The statement underlined how “during the lockdown women have been targeted the most: dozens of arrests and the closure of women’s institutions have been carried out. Perhaps the most shocking case has been that involving Rojbin Çetin of the Kurdish Free Women's Movement (Tevgera Jinên Azad, TJA) who was tortured by police officers in her house while officers were raiding the flat. The police even used dogs to attack the woman.”
The statement also added that “there is a significant increase in the number of torture and ill-treatment cases in official custodial places, in proportion to the increasing authoritarianism of the political power, brought about by the violation of procedural guarantees, long-term custody periods, dysfunctional monitoring and prevention mechanisms or the sheer absence of independent monitoring and prevention mechanisms.”
Reminding that “nearly 100 people were tortured, according to the Turkish Human Rights Association (IHD) report in the first 6 months of 2020 in the South East of Turkey (Kurdish region). At least 2 people were subjected to torture and ill-treatment while in custody” the MRAP underlined that “the institutional culture of impunity is the basis of the development of the use of torture against Kurdish people in the framework of a racist policy.”

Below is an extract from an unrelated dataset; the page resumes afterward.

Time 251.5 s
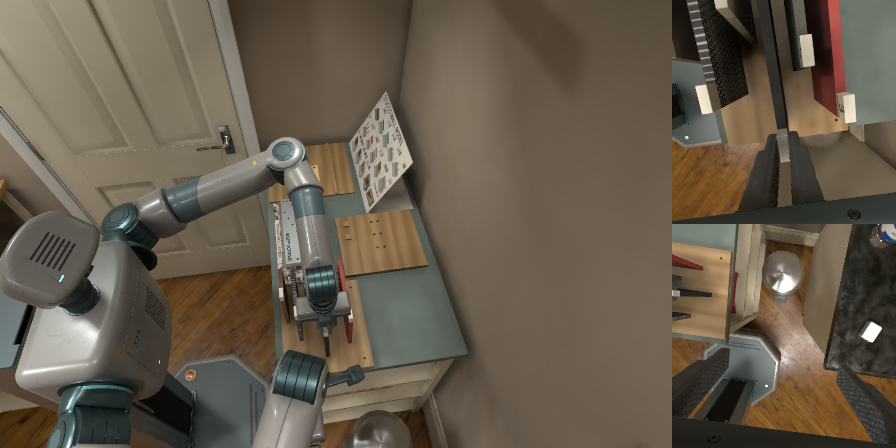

The Mouvement contre le racisme et pour l’amitié entre les peuples in its recommendation called upon “the Turkish government to discontinue the racist rhetoric and policy against the Kurdish people and to cease the repression against the Kurdish people and Kurdish political personalities” and “to the Special Rapporteur on contemporary forms of racism to engage with the Turkish government in order to put an end to the racist policy toward the Kurdish people.”